Three properties make the SGNO interesting:

  • Smoothness in spectral space. Atoms with similar spectral coordinates get similar predicted connectivity, which is exactly the inductive bias the Laplacian embedding was constructed for.
  • Global context for free. The kernel sees long-range structure through the spectral coordinates, without needing explicit message-passing depth to propagate it.
  • Resolution invariance. The kernel is a function of pairwise spectral coordinates, not of a fixed atom-count grid, so the same decoder applies to molecules of any size.

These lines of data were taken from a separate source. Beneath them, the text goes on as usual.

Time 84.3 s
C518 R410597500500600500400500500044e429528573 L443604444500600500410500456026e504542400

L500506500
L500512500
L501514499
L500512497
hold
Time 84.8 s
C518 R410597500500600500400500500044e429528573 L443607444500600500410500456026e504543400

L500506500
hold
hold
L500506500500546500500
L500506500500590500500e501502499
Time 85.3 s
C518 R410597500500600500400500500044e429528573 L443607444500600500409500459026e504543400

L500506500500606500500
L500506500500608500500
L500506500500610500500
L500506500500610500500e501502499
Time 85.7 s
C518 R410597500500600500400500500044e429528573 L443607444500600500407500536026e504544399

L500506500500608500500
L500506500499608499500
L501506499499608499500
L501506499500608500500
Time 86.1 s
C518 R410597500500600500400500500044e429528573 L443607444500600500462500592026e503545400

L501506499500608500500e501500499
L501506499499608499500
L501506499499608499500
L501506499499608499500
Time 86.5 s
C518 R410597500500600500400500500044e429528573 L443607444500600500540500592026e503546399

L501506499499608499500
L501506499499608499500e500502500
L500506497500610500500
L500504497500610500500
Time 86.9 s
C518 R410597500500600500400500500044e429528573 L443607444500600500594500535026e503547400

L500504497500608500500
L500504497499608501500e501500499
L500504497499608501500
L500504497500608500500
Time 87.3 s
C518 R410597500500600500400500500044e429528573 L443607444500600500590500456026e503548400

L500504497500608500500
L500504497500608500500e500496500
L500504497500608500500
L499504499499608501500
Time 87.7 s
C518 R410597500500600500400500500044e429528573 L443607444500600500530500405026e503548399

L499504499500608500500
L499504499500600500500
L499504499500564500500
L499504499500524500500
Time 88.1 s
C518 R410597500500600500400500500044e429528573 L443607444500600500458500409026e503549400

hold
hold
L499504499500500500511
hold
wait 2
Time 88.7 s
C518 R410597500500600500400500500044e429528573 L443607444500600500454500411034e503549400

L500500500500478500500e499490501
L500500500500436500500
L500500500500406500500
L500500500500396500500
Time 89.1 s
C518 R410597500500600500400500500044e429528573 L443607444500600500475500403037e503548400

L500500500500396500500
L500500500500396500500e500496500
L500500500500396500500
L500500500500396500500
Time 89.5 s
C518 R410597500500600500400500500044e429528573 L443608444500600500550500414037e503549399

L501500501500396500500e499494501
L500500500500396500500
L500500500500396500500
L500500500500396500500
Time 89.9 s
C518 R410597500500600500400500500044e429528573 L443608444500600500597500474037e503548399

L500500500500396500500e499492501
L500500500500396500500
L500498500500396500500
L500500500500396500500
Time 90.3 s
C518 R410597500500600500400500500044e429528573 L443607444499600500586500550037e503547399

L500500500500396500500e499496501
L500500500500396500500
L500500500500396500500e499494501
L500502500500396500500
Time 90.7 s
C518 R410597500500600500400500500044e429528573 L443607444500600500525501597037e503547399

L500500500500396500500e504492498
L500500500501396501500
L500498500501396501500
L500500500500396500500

The cost is the dense N×NN \times N expansion of the kernel grid. For larger systems, chunking the rows or switching to a distance-based kernel (e.g. torch.cdist on the spectral coordinates) keeps memory manageable. That tradeoff sits in the SGNO module rather than the diffusion model itself, so the two stages can evolve independently.

What I keep an eye on

A short list of failure modes and open questions, in roughly the order they tend to bite:

  • Projection loss vs. eigenvector loss balance. Too much weight on the eigenvector MSE and the model starts trying to fit a single basis representative, fighting the sign/rotation symmetry; too little and the columns drift away from orthonormality. The current default of projection_loss_weight = 1.0 is a working starting point but not obviously optimal across atom counts.
  • Cospectral mass. What fraction of the training set lies on cospectral collisions, and does the model degrade gracefully on those? Cospectrality is fundamental, but it’s worth knowing how often it actually bites.
  • MS isomer plateaus. The conditional distribution of structures given a spectrum has support on multiple isomers. The metric I want is calibrated coverage of that set — a top-kk similarity over reverse-diffusion samples is a better fit than a single-point accuracy.
  • Padding pathologies. Mask conventions are checked at runtime, but a small bug in mask construction silently corrupts cross-attention. Padding tests stay near the top of the test suite for that reason.

Where this is going

The next concrete milestones are honest evaluation on a public dataset and a real comparison between the transformer decoder and the SGNO kernel. The recently merged work integrates the MassSpecGym benchmark — dataset, eval harness, and SGNO training — so the next set of results will be on that, rather than on the synthetic padded batches in spectral_diffusion.py.

Spectral diffusion is not going to “solve” MS-to-structure on its own; the limits are partly information-theoretic and partly chemistry-shaped. What it can plausibly do is produce a calibrated set of structure hypotheses for a given spectrum, in a representation that downstream chemists and other models can both read.